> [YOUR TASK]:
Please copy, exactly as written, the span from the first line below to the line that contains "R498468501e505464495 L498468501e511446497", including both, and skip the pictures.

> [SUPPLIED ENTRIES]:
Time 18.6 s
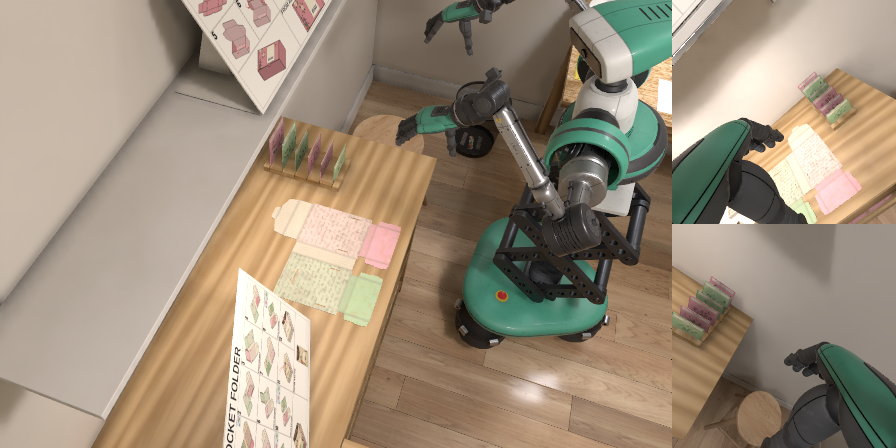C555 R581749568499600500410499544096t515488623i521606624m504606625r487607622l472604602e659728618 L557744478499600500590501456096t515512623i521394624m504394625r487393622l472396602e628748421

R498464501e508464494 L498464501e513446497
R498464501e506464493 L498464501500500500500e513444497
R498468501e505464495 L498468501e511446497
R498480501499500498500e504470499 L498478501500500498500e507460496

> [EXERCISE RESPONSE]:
Time 18.6 s
C555 R581749568499600500410499544096t515488623i521606624m504606625r487607622l472604602e659728618 L557744478499600500590501456096t515512623i521394624m504394625r487393622l472396602e628748421

R498464501e508464494 L498464501e513446497
R498464501e506464493 L498464501500500500500e513444497
R498468501e505464495 L498468501e511446497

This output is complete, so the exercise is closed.